JESSE JAMES'S BURIED GOLD
THE LONGEST LIST OF THE LONGEST
STUFF AT THE LONGEST DOMAIN NAME AT LONG LAST
Jesse Woodson James
Jesse Woodson James was a
notorious American outlaw of the 19th century, ironically son of a Baptist
minister, Reverend Robert James. Born on September 5, 1847 in Kearney, Missouri,
Jesse James had to see his father die when he was eight and his mother Zerelda
marry again twice, before his life was definitely altered by the outbreak of the
American Civil War.
Missouri was divided between Unionists and Southern
sympathizers when Frank James, Jesse's older brother, left home to fight for the
rebel cause in 1861, before he went outlaw. In 1864, Jesse James joined Frank as
a "bushwhacker" fighting under such commanders as "Bloody Bill" Anderson, and
killing Unionist sympathizers when he was only 16 years old.
Frank and Jesse grew up fearless and developing skills with horses, shooting,
and what it was called "the fine art of disappearing in the woods", knowing
perfectly well their surrounding countryside, including all the roads, deer
trails, and river crossings.

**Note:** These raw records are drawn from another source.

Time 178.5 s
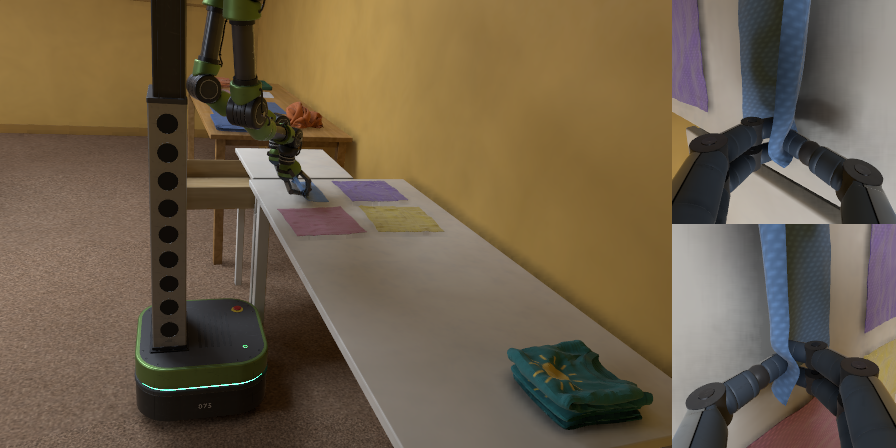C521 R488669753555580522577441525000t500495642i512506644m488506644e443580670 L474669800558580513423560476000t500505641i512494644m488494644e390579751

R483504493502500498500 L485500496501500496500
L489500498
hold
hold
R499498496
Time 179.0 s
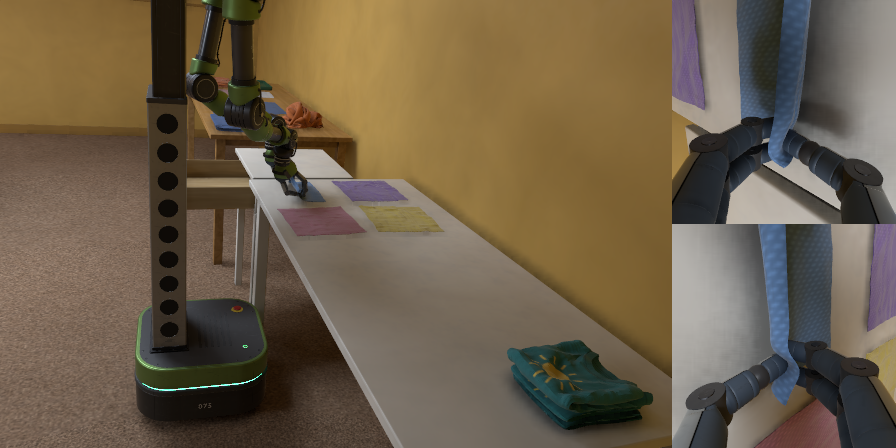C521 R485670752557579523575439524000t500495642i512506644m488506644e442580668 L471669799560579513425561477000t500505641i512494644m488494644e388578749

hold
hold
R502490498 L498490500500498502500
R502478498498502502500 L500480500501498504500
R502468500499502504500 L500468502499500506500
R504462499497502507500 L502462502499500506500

Over time, this knowledge was not only useful to
their robberies but to make bigger the legend of Jesse James' buried gold.
After being involved in several massacres, wounded
near the end of the Civil War and getting his family banished from the state of
Missouri by Union authorities, Jesse James and his brother joined their old
friend in outlawry, robbing countless banks.

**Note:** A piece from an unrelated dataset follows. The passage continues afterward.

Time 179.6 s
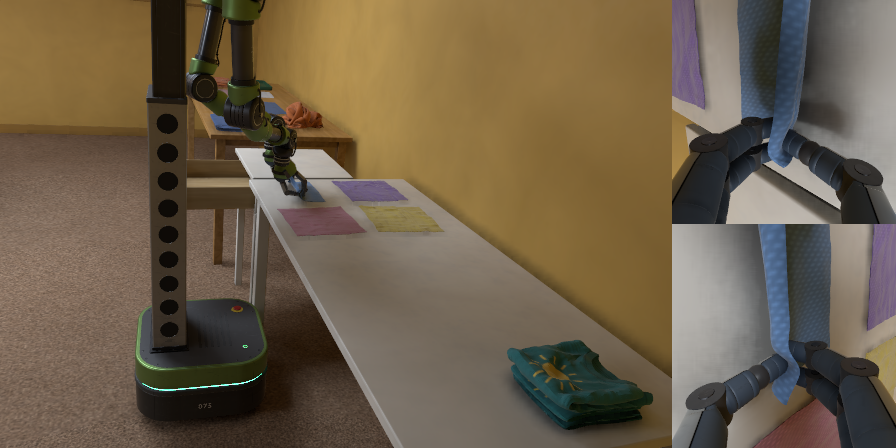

Jesse gained fame by himself after robbing the Daviess County Savings
Association in Gallatin, Missouri in 1869, and shortly after claimed as the
American Robin Hood after his train robberies and techniques described by
contemporary newspapers.
Eventually, Jesse and Frank married and moved to
Nashville trying to live peacefully under other names, but Jesse returned to
crime in 1879 with a new gang. Jesse James was killed on April 3, 1882, after
secret negotiations of the Ford brothers with the Missouri governor, who put up
a $10,000 reward for each of the James brother, dead or alive around the legal
limit on state-offered rewards.
After his death, rumors of Jesse James's survival proliferated and later were
associated to a buried chest of gold. Some people believe he lived in Guthrie,
Oklahoma, as late as 1948, while others are convinced he lived in Granbury,
Texas, until 1951 when he died at the age of 103. Although Jesse James' body
buried in Missouri was exhumed in 1995 after a court order was granted.

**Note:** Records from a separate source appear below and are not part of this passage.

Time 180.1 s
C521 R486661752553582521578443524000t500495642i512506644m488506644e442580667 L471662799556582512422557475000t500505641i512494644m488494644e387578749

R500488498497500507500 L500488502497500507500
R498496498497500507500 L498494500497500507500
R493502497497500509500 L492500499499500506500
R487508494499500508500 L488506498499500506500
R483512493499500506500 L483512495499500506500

DNA analysis gave a 99.7% match to Jesse James
death in 1882, but Frank James could not identify the body of his brother a few
hours after Jesse James's death. The mystery of the gold equally remains
unknown. Some legend situate Jesse James' gold in Devil's Canyon in southwest
Oklahoma but others claim it is buried near Paragould in northeastern Arkansas.
The Constitution Tribune of Arkansas told a story revealing a buried treasure
which bandit Jesse James was said to have buried. That chronicle in February 28,
1940 was used as reference 13 years later, the Dixon Evening Telegraph, reported
seven digger farmers in the Black river near Paragould charging $1 a person to
watch the treasure hunting operation. Gold still not found.